Published October 19, 2017
What makes Harvey Weinsteins?
The chief of Amazon studios, Roy Price, has now resigned in the wake of allegations that he made lewd comments and propositioned a producer. Lists of accused sexual predators in Hollywood and journalism are circulating on social media. President’s Trump’s long history of pawing and gawking at women has again reached center stage.
Actress Alyssa Milano, one of Weinstein’s targets, fumed that “this is not an uncommon occurrence. This is a sick culture. Men like Harvey Weinstein are around every corner. Men who undermine women and their strength, ability, and intelligence exist everywhere.”
This is a common theme you find in feminist thinking. Harassment and even sexual assault are seen as part of the spectrum of sexism. It begins with disparagement of women’s abilities and intelligence, then progresses to making them sexual objects, and finally results in abuse and even rape.
The MeToo hashtag and related posts on Facebook are intended as a feminist rallying cry. The Feministing website explains that “gender violence doesn’t exist without white supremacy (such as racism, colonialism, zionism [sic], militarism).”
That’s hard to beat for dimness. In China, according to a U.N. study, 23 percent admit to rape. In Papua New Guinea, 61 percent of men say the same.
What if boorishness isn’t a form of sexism, but merely bad behavior? Let’s face it, many a flagrant lecher — Bill Clinton anyone? — has been a stalwart and possibly even sincere feminist. Many a womanizer seeks absolution for his grubby conduct by ostentatious displays of political correctness. The louts seem to calculate that they earn gropes for every contribution to Emily’s List or NOW. Weinstein offered a particularly pathetic appeal to left-wing sympathies by declaring that he would train even more fire on the NRA.
Feminism made a critical misstep when it joined forces with the sexual revolution in the 1970s. Women needed more outlets for their sexuality, they claimed. Traditional notions about women being more interested in relationships than in casual encounters were outmoded. In 2014, feminist Hanna Rosin looked forward, only slightly tongue-in-cheek, to an era when women would surpass men in sex scandals.

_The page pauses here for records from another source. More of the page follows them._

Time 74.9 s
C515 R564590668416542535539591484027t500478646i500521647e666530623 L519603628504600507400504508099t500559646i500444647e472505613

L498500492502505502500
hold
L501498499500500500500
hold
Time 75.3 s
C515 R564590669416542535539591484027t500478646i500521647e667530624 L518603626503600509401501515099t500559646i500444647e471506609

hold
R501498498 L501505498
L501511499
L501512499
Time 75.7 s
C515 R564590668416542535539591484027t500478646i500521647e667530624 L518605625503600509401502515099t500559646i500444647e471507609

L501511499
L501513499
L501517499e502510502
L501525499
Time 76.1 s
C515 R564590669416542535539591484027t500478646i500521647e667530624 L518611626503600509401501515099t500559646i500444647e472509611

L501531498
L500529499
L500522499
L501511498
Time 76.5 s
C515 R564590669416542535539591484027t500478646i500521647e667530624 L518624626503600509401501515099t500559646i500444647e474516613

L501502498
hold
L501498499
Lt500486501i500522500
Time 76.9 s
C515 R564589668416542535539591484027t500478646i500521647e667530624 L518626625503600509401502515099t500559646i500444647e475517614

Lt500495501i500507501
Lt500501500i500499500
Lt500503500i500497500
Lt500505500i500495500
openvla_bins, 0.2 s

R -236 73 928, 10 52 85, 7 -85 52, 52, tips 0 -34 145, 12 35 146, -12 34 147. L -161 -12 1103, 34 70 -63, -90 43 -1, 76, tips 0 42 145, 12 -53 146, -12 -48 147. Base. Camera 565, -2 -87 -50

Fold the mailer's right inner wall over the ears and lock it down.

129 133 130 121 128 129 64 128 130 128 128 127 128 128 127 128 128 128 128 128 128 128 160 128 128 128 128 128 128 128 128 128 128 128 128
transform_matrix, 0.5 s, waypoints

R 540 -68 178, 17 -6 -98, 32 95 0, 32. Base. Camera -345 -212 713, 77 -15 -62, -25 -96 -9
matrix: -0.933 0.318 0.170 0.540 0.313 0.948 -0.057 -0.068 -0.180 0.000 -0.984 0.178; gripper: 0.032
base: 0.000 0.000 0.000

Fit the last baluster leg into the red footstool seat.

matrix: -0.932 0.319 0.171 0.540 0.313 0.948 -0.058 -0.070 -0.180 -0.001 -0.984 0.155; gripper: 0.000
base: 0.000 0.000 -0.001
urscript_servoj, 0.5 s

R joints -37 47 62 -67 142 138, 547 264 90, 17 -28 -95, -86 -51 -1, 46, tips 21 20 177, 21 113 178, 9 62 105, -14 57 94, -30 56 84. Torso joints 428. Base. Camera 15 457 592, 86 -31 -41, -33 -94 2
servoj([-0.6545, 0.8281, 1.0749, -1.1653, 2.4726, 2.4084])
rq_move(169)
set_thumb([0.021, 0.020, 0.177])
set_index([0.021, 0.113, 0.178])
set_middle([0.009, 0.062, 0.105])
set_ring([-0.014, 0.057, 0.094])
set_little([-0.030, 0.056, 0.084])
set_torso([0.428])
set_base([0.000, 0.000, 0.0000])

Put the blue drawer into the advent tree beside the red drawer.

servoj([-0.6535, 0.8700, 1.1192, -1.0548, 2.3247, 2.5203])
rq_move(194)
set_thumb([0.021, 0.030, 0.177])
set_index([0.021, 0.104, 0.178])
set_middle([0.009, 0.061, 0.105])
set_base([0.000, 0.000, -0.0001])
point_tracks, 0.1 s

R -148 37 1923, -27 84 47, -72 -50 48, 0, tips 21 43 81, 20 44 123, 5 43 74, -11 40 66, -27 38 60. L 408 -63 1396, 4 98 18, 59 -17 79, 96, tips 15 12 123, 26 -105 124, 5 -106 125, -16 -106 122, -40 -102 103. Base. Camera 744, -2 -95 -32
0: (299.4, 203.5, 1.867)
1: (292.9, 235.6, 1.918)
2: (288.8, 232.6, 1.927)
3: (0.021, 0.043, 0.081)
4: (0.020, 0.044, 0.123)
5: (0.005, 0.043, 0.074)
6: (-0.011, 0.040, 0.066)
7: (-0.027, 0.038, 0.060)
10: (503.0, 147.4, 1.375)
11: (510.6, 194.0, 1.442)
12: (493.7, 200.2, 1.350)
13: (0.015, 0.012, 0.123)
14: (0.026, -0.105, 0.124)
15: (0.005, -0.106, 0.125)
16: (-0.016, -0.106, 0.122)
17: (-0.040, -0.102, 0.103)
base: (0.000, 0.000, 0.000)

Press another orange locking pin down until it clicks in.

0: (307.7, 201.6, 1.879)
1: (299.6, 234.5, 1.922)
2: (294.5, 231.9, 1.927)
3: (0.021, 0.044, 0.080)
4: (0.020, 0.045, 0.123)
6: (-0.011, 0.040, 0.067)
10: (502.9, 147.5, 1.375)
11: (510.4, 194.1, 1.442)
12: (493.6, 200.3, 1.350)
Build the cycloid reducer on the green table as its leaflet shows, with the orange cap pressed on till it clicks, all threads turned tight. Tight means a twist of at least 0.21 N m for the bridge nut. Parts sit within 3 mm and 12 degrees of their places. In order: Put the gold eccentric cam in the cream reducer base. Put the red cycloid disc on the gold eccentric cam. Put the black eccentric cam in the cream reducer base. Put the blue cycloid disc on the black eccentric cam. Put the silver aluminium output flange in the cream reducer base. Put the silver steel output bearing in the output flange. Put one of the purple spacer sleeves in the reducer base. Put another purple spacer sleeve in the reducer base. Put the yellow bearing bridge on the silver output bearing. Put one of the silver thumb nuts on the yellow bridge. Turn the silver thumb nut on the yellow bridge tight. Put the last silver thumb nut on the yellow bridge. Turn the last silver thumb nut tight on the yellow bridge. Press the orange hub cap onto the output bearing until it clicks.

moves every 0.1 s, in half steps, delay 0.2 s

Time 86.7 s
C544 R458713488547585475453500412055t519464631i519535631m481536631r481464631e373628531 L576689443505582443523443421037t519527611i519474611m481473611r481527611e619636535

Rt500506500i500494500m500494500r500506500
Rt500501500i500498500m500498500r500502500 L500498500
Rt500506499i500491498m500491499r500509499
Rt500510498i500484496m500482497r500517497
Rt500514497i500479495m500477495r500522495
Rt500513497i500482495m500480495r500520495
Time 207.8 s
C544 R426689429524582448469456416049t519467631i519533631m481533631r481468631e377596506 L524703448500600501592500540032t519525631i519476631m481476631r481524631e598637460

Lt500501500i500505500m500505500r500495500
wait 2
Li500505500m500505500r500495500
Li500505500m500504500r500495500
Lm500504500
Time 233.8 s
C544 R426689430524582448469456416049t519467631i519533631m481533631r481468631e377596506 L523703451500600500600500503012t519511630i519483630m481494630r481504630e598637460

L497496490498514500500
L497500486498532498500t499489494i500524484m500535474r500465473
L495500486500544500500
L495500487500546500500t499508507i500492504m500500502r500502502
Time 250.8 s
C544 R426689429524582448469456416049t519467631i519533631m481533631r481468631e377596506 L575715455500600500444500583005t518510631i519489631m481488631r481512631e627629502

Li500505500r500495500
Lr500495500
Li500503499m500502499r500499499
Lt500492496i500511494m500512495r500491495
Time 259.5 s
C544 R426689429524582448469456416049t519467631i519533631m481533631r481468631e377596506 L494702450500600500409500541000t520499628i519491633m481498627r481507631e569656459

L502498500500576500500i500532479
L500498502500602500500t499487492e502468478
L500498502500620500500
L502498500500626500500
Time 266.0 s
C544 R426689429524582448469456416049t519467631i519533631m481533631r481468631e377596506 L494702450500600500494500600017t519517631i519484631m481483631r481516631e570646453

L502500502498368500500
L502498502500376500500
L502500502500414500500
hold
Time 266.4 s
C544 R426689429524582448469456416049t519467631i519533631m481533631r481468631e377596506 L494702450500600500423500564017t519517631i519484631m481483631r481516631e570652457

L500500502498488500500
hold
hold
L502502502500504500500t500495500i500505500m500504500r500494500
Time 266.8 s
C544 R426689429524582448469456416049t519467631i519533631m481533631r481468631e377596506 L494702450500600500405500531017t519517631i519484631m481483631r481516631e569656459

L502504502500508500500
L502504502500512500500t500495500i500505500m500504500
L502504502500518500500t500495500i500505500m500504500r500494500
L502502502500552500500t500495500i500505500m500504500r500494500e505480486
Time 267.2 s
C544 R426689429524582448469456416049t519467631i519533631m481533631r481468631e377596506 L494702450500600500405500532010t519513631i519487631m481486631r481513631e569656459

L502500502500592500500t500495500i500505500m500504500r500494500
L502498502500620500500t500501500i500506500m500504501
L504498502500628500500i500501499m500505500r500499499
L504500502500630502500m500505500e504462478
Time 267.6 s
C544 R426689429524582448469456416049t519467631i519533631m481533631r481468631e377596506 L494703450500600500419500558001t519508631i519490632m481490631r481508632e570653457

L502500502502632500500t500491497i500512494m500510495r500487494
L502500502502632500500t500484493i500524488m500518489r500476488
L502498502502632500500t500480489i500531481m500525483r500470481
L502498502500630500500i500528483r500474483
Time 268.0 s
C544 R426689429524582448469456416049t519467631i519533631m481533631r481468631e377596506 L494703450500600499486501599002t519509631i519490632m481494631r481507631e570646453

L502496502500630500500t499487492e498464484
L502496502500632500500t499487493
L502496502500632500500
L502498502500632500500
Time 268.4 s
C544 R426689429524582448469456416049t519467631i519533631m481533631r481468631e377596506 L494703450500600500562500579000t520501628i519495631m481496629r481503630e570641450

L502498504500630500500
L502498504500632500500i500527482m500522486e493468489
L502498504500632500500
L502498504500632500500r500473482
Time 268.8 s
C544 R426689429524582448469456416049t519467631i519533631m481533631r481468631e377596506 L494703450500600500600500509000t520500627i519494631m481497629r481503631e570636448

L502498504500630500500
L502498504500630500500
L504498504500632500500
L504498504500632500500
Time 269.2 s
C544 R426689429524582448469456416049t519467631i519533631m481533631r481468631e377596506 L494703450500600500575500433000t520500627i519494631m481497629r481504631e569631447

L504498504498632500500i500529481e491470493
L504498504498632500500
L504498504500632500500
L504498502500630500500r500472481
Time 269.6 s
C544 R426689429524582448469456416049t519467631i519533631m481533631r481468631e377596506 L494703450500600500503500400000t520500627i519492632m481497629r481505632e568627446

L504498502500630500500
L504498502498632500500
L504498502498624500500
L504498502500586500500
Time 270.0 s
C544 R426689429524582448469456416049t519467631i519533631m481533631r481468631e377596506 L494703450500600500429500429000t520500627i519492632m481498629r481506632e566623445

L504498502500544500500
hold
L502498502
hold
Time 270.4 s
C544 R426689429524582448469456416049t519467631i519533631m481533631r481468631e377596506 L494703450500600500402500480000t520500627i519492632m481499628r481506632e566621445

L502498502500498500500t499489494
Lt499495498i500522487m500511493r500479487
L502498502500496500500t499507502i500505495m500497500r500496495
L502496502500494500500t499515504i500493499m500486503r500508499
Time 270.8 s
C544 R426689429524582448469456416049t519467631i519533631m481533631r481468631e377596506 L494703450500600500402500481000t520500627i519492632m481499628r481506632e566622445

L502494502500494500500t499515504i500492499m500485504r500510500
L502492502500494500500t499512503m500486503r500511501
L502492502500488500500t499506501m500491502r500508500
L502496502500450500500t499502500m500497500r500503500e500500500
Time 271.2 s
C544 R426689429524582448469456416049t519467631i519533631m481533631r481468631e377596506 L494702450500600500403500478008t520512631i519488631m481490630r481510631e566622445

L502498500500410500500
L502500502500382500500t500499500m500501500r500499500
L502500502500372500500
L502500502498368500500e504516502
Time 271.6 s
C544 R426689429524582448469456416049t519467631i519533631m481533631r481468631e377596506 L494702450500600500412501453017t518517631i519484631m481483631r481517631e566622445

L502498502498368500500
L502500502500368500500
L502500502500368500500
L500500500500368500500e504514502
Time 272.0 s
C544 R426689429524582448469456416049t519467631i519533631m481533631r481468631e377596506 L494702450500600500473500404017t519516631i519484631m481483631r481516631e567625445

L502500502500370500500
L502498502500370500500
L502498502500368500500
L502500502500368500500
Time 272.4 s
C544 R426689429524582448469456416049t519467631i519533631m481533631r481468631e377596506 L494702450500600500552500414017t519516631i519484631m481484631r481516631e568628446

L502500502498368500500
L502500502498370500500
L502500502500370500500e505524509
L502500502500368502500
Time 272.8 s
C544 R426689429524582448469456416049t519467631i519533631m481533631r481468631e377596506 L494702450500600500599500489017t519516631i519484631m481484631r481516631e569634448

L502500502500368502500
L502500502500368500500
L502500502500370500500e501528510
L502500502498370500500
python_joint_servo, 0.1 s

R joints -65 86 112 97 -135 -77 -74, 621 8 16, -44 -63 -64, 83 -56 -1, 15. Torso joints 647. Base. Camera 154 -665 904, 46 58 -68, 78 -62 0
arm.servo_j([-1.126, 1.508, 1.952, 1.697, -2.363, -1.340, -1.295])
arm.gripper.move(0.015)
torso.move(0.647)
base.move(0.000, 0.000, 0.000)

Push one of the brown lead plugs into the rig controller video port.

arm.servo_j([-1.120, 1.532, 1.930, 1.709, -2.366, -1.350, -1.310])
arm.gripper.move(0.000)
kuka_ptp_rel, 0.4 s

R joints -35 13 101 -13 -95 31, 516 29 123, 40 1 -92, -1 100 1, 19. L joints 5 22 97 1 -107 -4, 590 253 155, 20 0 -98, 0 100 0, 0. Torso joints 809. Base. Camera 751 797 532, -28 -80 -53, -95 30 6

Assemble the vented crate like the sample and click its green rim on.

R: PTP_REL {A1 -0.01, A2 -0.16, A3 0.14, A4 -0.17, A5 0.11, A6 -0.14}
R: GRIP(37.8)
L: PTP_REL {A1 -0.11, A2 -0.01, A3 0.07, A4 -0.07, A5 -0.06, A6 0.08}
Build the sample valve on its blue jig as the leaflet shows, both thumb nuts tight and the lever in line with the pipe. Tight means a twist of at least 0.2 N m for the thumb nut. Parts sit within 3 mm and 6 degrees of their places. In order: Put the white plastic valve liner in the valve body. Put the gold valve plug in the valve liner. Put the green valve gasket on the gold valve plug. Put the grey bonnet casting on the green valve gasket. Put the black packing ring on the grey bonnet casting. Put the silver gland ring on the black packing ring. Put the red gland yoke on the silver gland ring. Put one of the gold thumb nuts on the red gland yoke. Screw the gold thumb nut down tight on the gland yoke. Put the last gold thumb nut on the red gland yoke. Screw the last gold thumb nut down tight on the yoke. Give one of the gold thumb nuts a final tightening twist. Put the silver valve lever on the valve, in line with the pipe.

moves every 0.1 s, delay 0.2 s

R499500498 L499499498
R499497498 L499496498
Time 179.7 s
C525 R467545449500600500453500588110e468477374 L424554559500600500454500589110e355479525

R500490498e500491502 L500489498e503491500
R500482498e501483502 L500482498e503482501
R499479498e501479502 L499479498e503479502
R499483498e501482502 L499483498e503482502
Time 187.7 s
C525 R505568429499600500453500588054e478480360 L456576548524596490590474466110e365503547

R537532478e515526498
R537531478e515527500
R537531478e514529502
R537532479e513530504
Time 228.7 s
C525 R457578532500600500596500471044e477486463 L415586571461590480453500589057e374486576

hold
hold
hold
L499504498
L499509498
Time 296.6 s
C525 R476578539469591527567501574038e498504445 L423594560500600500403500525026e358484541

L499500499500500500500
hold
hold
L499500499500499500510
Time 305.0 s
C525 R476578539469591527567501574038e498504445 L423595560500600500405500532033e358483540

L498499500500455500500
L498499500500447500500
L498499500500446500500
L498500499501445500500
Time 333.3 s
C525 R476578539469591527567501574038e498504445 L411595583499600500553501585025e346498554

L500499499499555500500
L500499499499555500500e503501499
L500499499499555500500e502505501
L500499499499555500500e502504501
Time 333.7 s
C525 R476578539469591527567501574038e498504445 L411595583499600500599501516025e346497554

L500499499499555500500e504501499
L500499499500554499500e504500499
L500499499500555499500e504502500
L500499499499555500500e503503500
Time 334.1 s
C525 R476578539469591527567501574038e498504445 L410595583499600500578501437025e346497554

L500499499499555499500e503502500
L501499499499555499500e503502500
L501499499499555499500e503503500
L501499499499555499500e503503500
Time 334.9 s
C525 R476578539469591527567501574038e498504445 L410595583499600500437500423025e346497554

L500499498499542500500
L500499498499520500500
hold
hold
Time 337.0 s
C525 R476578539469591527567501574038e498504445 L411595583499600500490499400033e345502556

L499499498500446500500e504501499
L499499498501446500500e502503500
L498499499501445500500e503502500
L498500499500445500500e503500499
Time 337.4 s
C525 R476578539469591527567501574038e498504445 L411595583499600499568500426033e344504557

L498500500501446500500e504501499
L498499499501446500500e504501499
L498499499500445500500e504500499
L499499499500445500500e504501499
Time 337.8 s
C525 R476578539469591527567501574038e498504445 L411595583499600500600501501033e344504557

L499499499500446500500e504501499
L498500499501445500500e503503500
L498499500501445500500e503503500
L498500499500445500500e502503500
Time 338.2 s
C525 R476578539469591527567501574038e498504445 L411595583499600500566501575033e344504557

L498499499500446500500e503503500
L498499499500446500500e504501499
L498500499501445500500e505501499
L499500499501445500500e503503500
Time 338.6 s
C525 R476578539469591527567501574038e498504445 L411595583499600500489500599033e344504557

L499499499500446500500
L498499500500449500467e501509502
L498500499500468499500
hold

For decades feminists have made abortion the signature feminist issue — thus signaling that consequence-free sex for men (who don’t undergo the surgery and heartbreak) was a key goal. Feminists may not have intended to thereby send the message that they were all in on the sexual free-for-all, but some men concluded as much nonetheless. Feminists set themselves a contradictory task — to insist that men and women were indistinguishable in their sexual tastes and appetites but then to demand that men respect women’s particular reserve.
It would be healthier for our culture — about which Alyssa Milano is not wrong — if feminism were more realistic about human nature. Male sexual aggressiveness has been a challenge every civilization has had to manage. Among some Orthodox Jews, one answer is to set such strict limits on contacts between the sexes that men do not even touch women they are not related to — not even to shake hands. This can lead to other problems when Orthodox men’s reticence is misunderstood by others, but it isn’t crazy. How many of us have been hugged a little too long and a little too aggressively by men taking advantage of the fact that they can get away with it?
I could easily sign on to the #MeToo campaign. Sexual harassment cost me a summer job in college. But the men = bad, women = good slogan is a bit too simplistic. I’ve seen my share of women behaving badly too. Older women very seldom demand sexual favors from younger men (sorry Hanna Rosin), but I’ve seen young women use sex to get ahead in workplaces, sometimes targeting other women’s husbands. And I’ve known men of all backgrounds, religious affiliations, and political views who were perfect gentlemen not because they were feminists but because they were raised right.
A more realistic approach to sexual misbehavior would be to acknowledge that the temptation is always there. Most men aren’t predators — but why make it easier for those who are by pretending that a business meeting in a hotel room is anything other than wrong? Even in offices, an open door is a good policy when a man and woman are alone.
Perhaps the slogan we need — for both sexes — is #BeDecent.